Bug #3267 table data is broken after ALTER TABLE CHARACTER SET
Submitted: 22 Mar 2004 22:28 Modified: 1 Apr 2004 17:47
Reporter: Andrey Email Updates:
Status: Closed Impact on me:
None 
Category:MySQL Server: Documentation Severity:S2 (Serious)
Version:4.1.2 OS:Windows (Win2k)
Assigned to: Paul DuBois CPU Architecture:Any

[22 Mar 2004 22:28] Andrey
Description:
Server running in LATIN1 charset.
Database charset is LATIN1 too.
For your information, I cite result of "show variables like '%char%'":
----------------------------
character_set_server	latin1
character_set_system	utf8
character_set_database	latin1
character_set_client	latin1
character_set_connectionlatin1
character-sets-dir	c:/inet/mysql/4.1.2-alpha-2004-02-18/share/charsets
character_set_results	latin1
-----------------------------

I create table, fill it with data in my native language then change table charset. Data become broken:

CREATE TABLE chartest(a char(1));
INSERT INTO chartest VALUES ('à')..('ÿ') # russion alphabet ...
ALTER TABLE chartest CHARACTER SET cp1251;
SELECT * FROM chartest;
# select returns set of "?".

In MYD file _all_ records replaced by "?" (char code 0x3F). 
May be it's not a bug, but this behavior looks like not normal.

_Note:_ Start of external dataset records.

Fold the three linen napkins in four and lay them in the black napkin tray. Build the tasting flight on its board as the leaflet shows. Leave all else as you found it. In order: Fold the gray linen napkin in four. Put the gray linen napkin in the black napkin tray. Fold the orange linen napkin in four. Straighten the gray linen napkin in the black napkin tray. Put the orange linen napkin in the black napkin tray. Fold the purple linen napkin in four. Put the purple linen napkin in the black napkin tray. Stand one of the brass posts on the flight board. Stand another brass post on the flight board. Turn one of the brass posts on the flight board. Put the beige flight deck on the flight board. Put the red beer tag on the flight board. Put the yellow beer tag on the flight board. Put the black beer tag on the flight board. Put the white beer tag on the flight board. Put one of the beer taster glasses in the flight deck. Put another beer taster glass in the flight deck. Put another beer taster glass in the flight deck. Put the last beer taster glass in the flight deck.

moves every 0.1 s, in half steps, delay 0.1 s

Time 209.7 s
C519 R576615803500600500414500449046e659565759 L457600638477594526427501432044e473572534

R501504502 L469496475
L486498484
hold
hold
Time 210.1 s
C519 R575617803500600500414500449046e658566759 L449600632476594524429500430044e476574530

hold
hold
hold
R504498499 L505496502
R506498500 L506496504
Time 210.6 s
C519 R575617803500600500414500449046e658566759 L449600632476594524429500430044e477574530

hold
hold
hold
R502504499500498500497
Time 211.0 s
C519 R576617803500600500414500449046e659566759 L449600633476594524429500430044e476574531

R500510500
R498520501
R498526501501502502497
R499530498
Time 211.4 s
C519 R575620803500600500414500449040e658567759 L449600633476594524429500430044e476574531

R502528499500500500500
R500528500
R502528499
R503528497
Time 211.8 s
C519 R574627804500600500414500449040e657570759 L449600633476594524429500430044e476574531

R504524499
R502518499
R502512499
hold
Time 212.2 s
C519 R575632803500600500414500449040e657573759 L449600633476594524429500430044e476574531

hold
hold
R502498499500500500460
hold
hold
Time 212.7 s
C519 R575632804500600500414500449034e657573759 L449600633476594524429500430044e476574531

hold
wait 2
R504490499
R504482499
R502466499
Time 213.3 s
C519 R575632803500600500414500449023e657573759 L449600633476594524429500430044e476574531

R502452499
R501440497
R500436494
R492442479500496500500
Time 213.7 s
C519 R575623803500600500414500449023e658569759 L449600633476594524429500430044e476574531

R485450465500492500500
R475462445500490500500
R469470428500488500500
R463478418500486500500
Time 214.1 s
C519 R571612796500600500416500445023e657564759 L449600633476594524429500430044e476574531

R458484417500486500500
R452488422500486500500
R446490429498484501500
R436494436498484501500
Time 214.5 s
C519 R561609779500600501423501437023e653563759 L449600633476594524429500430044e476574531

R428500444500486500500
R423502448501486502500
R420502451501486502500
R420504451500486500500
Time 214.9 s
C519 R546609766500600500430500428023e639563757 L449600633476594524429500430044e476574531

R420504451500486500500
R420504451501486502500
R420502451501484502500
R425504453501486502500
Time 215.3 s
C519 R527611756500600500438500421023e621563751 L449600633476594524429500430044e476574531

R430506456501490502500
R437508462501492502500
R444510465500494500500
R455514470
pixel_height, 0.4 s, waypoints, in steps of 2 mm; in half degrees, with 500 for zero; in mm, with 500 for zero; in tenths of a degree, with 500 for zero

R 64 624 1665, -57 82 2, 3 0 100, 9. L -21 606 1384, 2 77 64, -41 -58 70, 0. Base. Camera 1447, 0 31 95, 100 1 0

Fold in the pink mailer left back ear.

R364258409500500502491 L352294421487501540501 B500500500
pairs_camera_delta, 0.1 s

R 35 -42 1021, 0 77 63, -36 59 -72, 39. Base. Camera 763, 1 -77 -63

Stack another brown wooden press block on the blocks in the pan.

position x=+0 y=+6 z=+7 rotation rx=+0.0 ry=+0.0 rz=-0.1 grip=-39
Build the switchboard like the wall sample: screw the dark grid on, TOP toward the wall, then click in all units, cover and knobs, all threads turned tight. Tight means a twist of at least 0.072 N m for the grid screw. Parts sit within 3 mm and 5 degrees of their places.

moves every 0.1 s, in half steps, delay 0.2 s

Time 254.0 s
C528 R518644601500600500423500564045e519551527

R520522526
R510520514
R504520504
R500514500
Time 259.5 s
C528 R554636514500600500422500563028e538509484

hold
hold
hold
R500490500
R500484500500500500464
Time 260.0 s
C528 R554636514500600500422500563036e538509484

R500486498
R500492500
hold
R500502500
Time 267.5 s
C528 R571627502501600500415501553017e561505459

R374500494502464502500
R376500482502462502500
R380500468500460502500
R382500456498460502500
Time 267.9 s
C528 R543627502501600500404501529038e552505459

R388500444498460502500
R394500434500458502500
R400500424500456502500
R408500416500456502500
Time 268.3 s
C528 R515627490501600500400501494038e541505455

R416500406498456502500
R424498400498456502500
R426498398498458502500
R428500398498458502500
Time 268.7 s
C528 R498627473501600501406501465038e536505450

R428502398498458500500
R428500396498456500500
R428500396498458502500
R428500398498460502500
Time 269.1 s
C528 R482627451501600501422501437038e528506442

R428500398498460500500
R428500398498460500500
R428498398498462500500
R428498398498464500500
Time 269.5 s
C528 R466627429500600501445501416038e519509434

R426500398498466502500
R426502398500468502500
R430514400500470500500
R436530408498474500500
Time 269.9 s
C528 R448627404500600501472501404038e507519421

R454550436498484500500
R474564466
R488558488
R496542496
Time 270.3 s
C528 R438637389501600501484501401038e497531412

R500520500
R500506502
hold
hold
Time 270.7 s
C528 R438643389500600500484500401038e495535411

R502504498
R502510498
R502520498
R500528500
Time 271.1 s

I don't test case when ALTER runs before INSERT, because i already have data in tables and I want to change table charset. I looked for information in doc's but there are no solution suggested ...

How to repeat:
[23 Mar 2004 4:08] Alexander Keremidarski
This is in fact expected behaviour, but unfortunately not well decumented. Therefore I am changing the Category and assigning it to Docs team.

The root of the problem is:

mysql> SET NAMES latin1;
Query OK, 0 rows affected (0.00 sec)

mysql> SELECT CONVERT('абв' USING cp1251); -- 'абв' in bulgarian alphabet 
+---------------------------+
| CONVERT('а' USING cp1251) |
+---------------------------+
| ???                       |
+---------------------------+

This is because character set conversion between latin1 and cp1251 is impossible.

The workaround is to convert to BINARY first which in 4.1 means "No character set" and strings are treate as sequence of bytes. Then convert from BINARY to cp1251

mysql> SELECT CONVERT('абв' USING BINARY); -- result is without charset 
+-----------------------------+
| CONVERT('абв' USING BINARY) |
+-----------------------------+
| абв                         |
+-----------------------------+
1 row in set (0.00 sec)
 
mysql> SELECT CONVERT(CONVERT('абв' USING BINARY) USING cp1251);
+---------------------------------------------------+
| CONVERT(CONVERT('абв' USING BINARY) USING cp1251) |
+---------------------------------------------------+
| абв                                               |
+---------------------------------------------------+
[23 Mar 2004 4:21] Andrey
Ok. I've got your idea. 

As I can see, data in my databases stored in cp1251 (inspite of server charset is latin1). And this work very well except ORDER BY'ing and LIKE'ing.
Can I change _table_ charset into BINARY and then into CP1251? I think in this case data should be unchanged. 
Or may be there are some way to just change table charset only in header, without data converting?
[1 Apr 2004 17:47] Paul DuBois
Thank you for your bug report. This issue has been addressed in the
documentation. The updated documentation will appear on our website
shortly, and will be included in the next release of the relevant
product(s).

Additional info:

Conversion procedure now is documented at:

http://www.mysql.com/doc/en/Charset-convert.html